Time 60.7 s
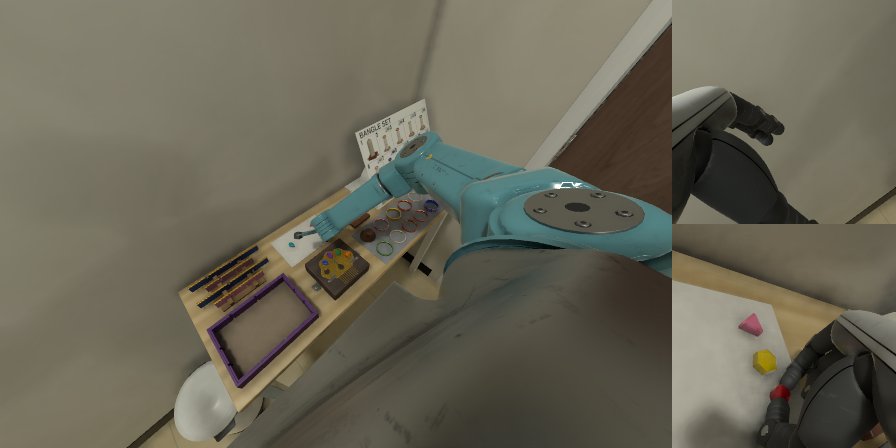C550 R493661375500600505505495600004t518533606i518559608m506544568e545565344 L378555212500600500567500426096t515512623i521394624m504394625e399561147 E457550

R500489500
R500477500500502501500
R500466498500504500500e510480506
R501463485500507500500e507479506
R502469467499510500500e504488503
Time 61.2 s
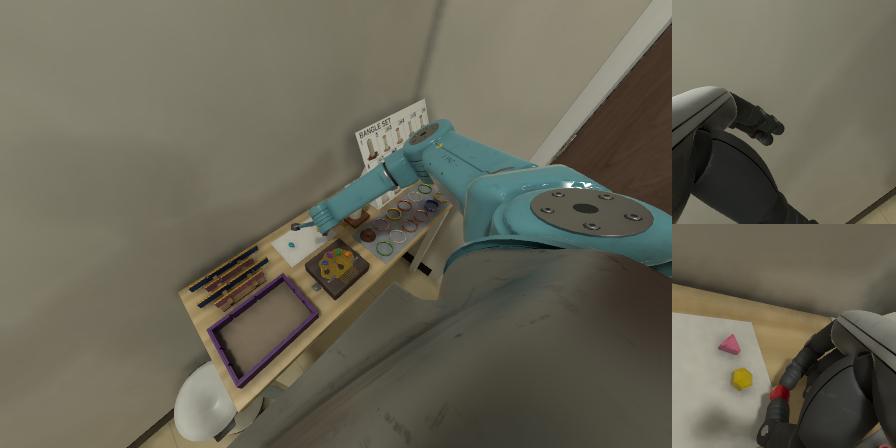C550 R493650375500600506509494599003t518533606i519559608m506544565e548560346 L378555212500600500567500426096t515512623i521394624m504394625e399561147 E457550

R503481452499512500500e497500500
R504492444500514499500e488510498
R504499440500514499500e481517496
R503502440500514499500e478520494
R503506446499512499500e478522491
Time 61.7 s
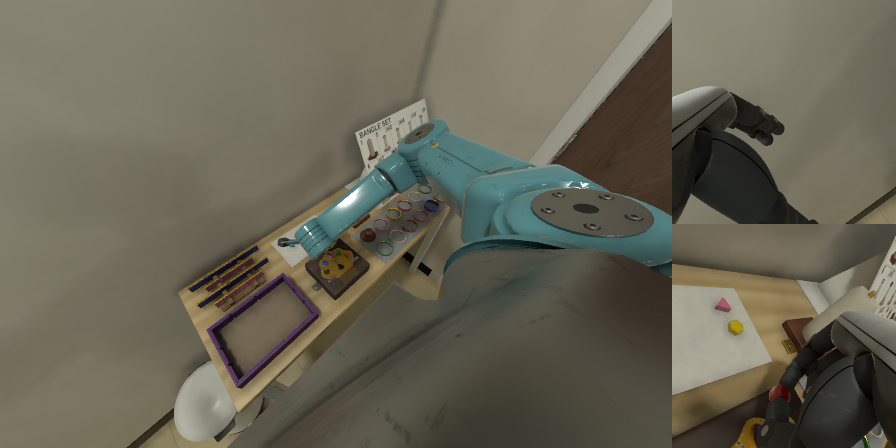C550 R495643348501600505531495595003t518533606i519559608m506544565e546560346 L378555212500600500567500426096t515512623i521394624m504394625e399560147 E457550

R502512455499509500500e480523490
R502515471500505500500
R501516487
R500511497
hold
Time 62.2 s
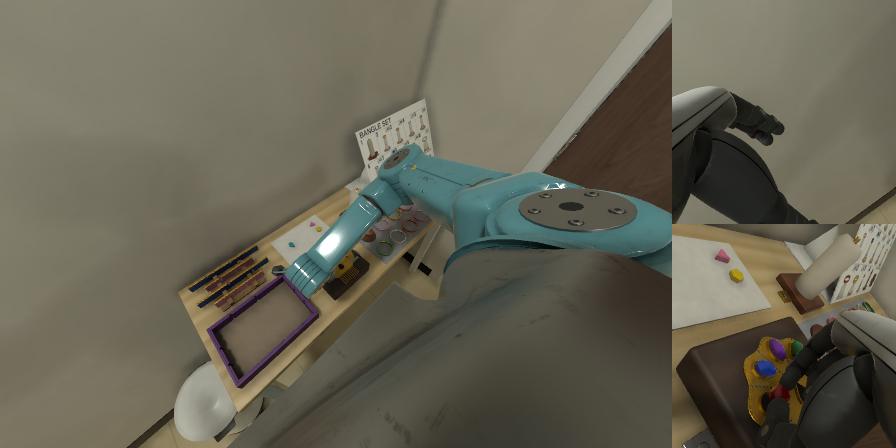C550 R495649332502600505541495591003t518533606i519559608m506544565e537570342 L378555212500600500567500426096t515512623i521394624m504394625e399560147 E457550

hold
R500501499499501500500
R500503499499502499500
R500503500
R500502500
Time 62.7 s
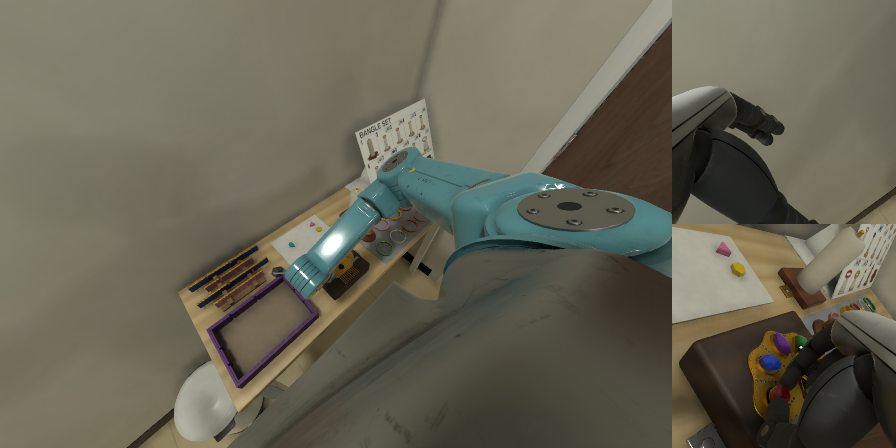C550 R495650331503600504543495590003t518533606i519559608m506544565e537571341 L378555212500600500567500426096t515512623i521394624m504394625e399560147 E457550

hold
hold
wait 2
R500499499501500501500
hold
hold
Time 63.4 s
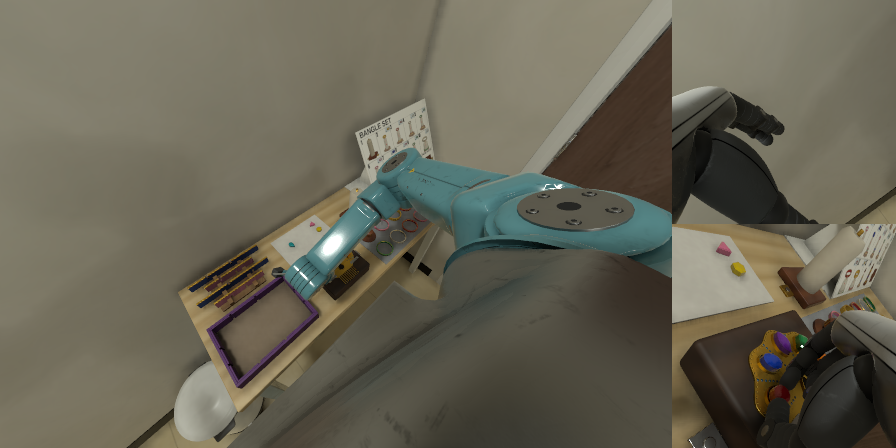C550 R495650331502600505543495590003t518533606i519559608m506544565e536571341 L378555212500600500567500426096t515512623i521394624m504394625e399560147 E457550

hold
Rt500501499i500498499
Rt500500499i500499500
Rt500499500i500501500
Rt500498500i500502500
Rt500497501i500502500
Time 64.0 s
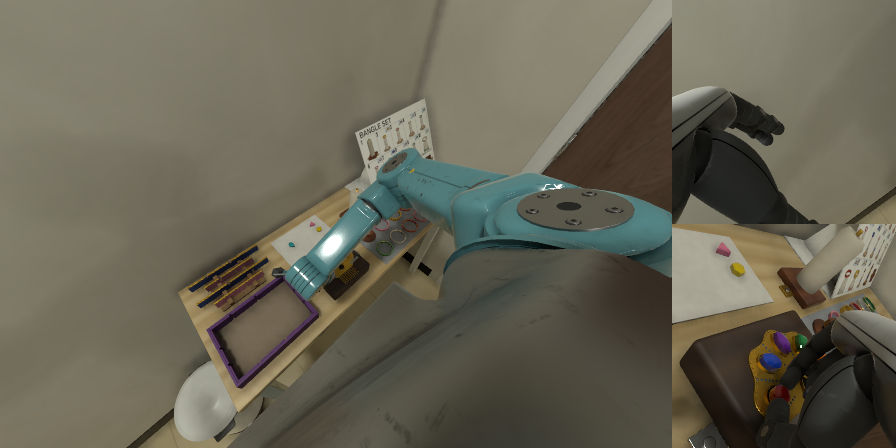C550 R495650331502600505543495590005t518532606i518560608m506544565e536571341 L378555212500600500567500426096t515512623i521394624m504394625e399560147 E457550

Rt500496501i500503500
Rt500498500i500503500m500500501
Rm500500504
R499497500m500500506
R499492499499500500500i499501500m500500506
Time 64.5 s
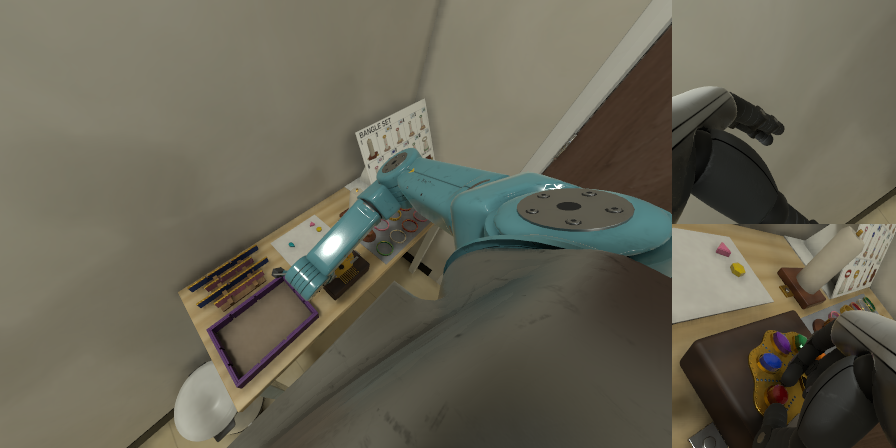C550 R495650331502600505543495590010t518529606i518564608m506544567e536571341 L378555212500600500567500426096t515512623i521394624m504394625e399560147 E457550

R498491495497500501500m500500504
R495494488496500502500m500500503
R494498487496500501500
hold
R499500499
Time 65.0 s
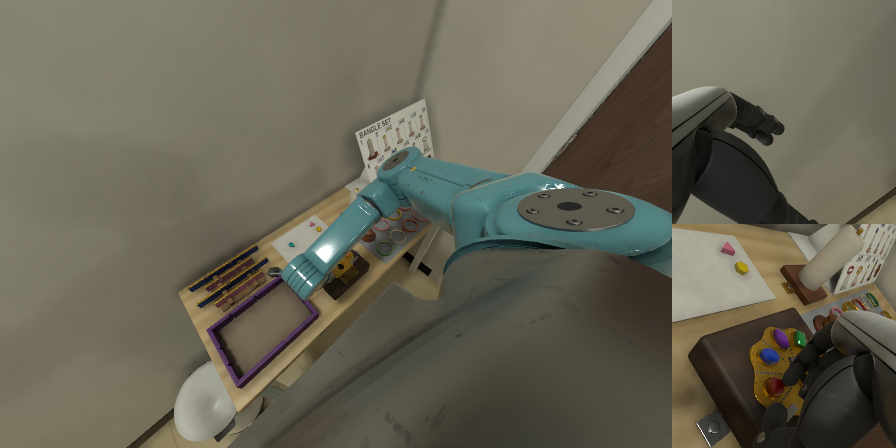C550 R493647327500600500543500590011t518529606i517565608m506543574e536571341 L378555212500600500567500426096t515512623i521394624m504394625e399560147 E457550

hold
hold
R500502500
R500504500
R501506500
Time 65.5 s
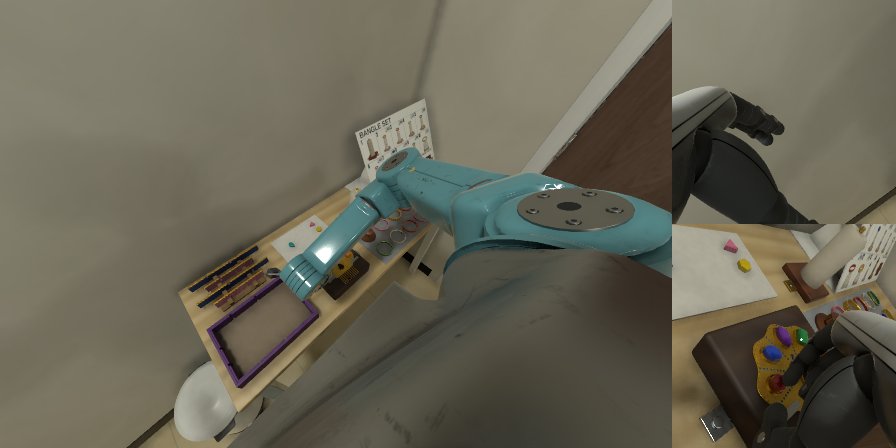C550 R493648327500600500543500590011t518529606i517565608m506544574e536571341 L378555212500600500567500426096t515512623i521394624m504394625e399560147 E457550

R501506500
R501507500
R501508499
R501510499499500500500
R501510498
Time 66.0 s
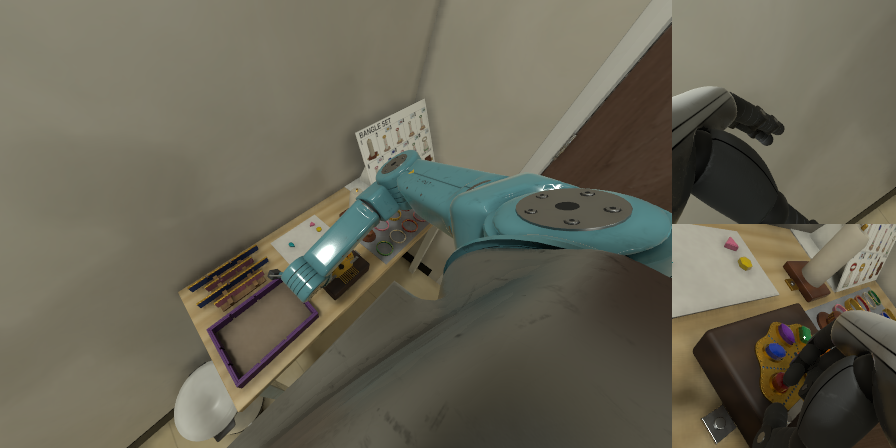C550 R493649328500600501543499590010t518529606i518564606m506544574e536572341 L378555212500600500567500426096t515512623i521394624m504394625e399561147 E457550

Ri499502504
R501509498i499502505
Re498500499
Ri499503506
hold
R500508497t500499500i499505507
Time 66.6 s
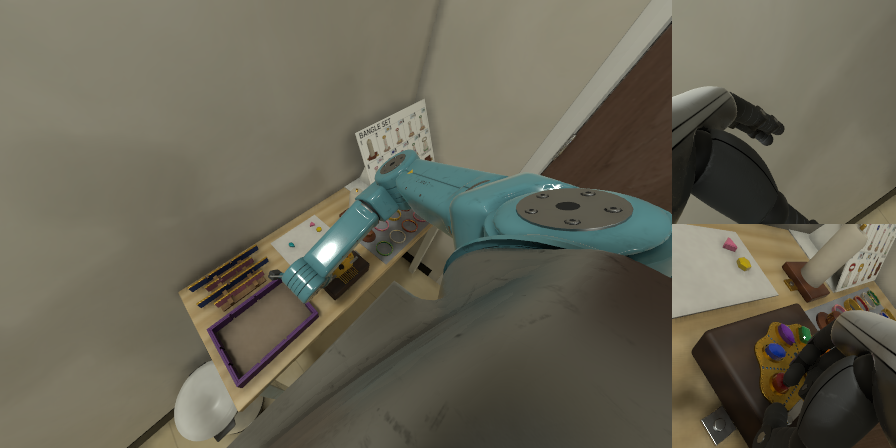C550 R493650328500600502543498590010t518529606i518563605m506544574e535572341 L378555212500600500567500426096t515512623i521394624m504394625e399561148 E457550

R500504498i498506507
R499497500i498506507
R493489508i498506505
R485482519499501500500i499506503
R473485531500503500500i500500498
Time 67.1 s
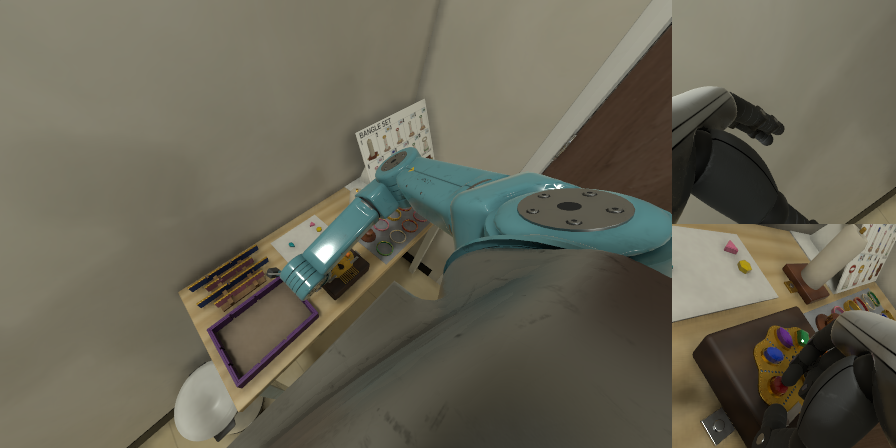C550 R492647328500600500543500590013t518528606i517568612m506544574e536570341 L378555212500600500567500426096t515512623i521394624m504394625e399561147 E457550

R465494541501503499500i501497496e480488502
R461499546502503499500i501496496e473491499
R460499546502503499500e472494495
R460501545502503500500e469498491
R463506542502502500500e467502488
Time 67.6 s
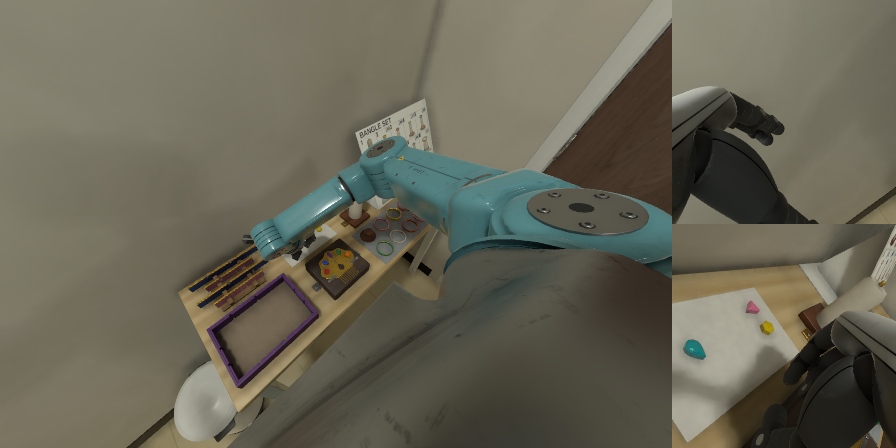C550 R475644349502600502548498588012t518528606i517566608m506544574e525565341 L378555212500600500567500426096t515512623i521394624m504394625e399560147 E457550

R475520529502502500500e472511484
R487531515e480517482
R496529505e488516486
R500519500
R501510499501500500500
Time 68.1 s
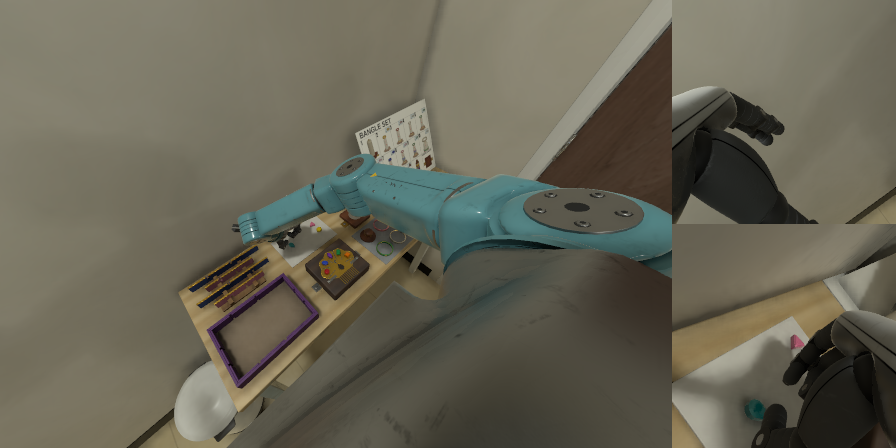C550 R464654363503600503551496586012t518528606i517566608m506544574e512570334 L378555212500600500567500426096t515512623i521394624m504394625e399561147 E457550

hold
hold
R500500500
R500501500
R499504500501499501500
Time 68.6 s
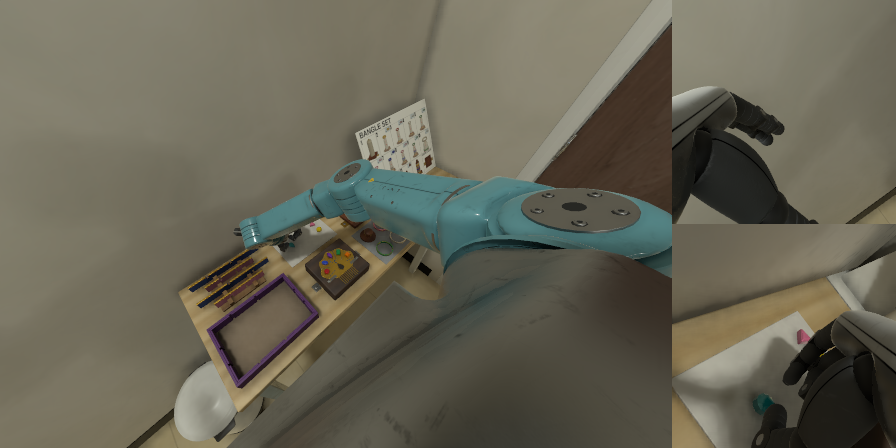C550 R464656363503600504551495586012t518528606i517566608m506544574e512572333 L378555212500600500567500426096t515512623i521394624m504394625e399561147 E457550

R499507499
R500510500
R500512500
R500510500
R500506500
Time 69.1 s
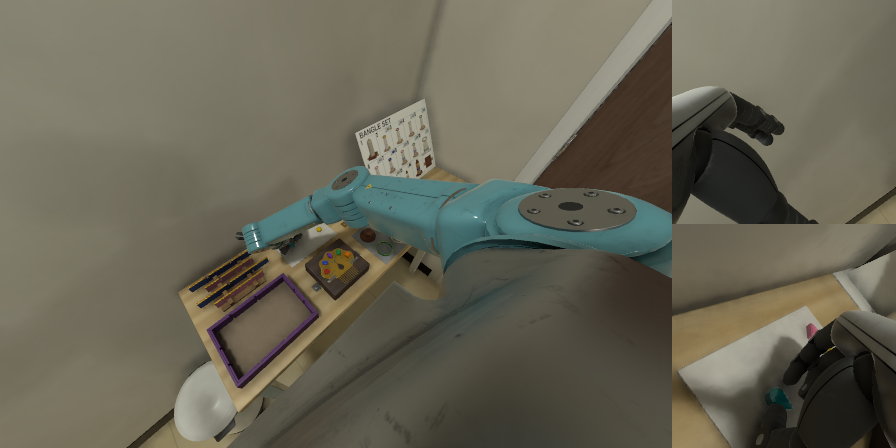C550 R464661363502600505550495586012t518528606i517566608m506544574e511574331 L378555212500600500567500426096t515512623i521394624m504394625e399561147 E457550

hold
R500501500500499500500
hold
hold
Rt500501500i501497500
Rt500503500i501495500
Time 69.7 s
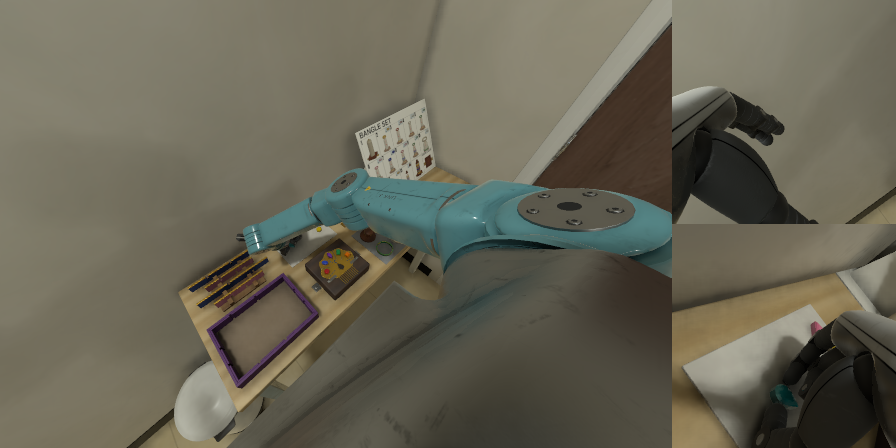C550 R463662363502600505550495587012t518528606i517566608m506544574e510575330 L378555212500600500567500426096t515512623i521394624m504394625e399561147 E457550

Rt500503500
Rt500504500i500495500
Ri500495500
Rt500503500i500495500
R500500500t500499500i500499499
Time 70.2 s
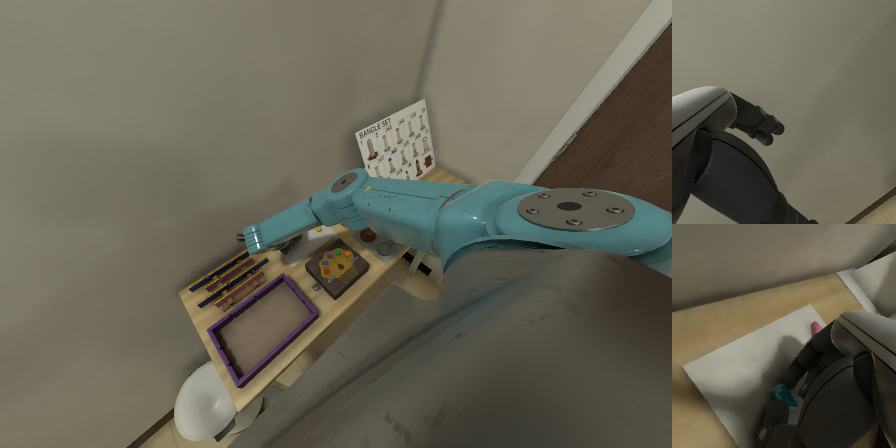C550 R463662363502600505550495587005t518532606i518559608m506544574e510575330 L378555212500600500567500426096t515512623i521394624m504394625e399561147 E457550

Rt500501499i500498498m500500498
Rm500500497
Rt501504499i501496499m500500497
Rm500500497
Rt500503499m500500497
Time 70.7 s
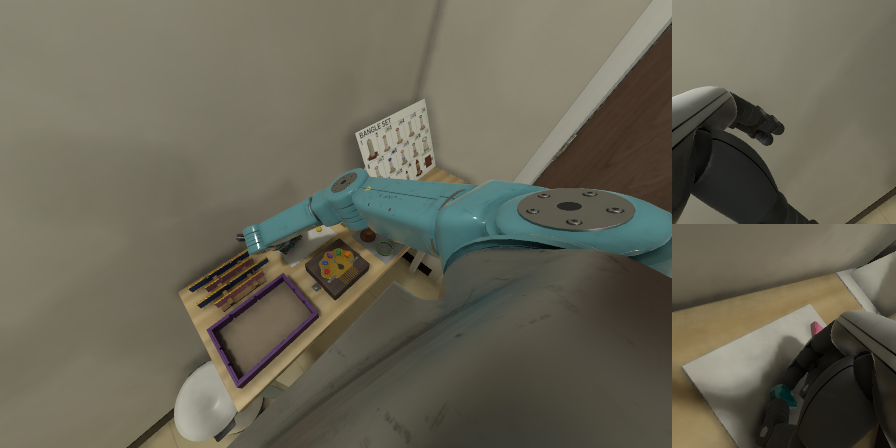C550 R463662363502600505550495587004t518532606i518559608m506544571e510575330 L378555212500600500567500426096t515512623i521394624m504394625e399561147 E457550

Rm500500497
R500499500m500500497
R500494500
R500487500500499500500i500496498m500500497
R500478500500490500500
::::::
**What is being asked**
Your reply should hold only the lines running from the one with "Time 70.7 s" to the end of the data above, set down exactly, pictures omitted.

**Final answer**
Time 70.7 s
C550 R463662363502600505550495587004t518532606i518559608m506544571e510575330 L378555212500600500567500426096t515512623i521394624m504394625e399561147 E457550

Rm500500497
R500499500m500500497
R500494500
R500487500500499500500i500496498m500500497
R500478500500490500500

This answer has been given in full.